Mandela’s new enthusiasm for green issues puts the ANC in the forefront of efforts to include environmental rehabilitation and protection in the building of a new South Africa. ANC legal expert Albie Sachs last year drafted a detailed discussion document outlining ways in which South Africa could become the third country in the world — after Namibia and India — to include environmental right in its constitution.

Stanley Sangweni, senior member of the ANC’s economics desk, has also prepared a document which outlines the organisation’s approach to conservation and the need for sustainable development in rural areas, as well as critical ecological issues such as soil erosion, air pollution and nuclear energy.

Other conservationists who met Mandela during his stay at Mthethomusha include National Parks Board head Robbie Robinson, Wildlife Society of Southern Africa director Tony Ferrar and kaNgwane Parks chairman Johan Kloppers. “I was deeply impressed with the concern shown by the different officials that I met from the parks boards and their enthusiasm for involving the community in ecological issues,” said Mandela.

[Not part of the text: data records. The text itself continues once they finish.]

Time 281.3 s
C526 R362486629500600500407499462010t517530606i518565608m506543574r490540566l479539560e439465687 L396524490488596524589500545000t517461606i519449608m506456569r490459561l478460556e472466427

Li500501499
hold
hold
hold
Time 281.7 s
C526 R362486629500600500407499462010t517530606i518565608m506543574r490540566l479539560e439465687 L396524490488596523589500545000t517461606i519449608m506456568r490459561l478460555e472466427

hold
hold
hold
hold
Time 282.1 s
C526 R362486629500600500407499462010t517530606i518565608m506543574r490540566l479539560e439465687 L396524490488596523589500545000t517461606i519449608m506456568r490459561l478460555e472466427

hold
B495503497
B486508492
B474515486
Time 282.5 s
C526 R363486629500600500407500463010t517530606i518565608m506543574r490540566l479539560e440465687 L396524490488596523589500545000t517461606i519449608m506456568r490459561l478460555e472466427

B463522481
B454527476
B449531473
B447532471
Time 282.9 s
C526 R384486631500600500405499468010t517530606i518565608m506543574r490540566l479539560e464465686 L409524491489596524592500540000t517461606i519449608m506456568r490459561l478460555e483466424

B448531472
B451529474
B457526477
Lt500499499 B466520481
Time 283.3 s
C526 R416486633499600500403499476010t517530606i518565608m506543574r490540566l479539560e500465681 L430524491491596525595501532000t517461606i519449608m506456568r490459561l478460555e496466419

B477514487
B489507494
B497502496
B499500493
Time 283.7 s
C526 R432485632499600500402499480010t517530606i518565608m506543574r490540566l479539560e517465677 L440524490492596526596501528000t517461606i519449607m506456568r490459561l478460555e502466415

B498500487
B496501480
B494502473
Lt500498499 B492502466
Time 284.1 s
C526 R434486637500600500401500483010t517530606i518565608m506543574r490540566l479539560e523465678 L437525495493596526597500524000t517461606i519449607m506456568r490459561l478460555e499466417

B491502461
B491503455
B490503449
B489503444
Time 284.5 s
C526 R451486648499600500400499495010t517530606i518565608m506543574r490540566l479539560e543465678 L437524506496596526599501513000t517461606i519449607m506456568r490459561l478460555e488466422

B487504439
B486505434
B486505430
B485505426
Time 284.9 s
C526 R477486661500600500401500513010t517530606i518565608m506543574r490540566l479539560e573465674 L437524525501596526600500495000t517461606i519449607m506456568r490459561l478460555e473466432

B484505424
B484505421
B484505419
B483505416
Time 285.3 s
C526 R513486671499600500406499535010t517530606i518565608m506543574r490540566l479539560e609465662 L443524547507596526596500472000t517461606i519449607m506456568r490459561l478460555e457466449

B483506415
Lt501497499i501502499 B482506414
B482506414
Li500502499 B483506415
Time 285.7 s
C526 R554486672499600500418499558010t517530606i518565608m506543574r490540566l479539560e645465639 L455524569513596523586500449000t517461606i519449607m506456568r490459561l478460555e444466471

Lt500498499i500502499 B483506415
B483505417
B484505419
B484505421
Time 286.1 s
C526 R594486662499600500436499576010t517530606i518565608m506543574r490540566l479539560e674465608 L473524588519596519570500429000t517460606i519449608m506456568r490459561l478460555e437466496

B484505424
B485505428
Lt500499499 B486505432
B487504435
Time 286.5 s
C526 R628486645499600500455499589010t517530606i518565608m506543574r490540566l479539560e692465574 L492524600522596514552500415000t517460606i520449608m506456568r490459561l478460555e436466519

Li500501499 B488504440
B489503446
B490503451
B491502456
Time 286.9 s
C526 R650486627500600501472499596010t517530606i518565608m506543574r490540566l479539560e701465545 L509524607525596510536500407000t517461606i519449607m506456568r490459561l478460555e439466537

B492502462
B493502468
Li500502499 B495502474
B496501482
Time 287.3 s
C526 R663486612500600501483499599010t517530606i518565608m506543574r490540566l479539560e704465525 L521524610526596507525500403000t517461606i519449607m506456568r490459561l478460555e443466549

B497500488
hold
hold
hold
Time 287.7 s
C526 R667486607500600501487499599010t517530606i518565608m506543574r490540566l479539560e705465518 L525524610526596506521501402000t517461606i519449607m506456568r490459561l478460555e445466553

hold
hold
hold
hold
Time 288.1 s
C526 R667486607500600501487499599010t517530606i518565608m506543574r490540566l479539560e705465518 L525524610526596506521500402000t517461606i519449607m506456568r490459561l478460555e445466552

John Hanks, chief executive of the Southern African Nature Foundation, said it was vital that new governments in South Africa place environmental issues on the top of their agendas. “I was delighted to hear of Mr Mandela’s commitment to humanising conservation and of his support for the principle of consulting local people in the development of conservation projects,” said Hanks.

“More importantly, he has realised the value of ensuring that the benefits of these projects go back to local communities.” Ferrar said his meeting with Mandela had created a useful link between established conservation bodies and the ANC and hoped that it would be the first in a series of consultations between green groups and political organisations.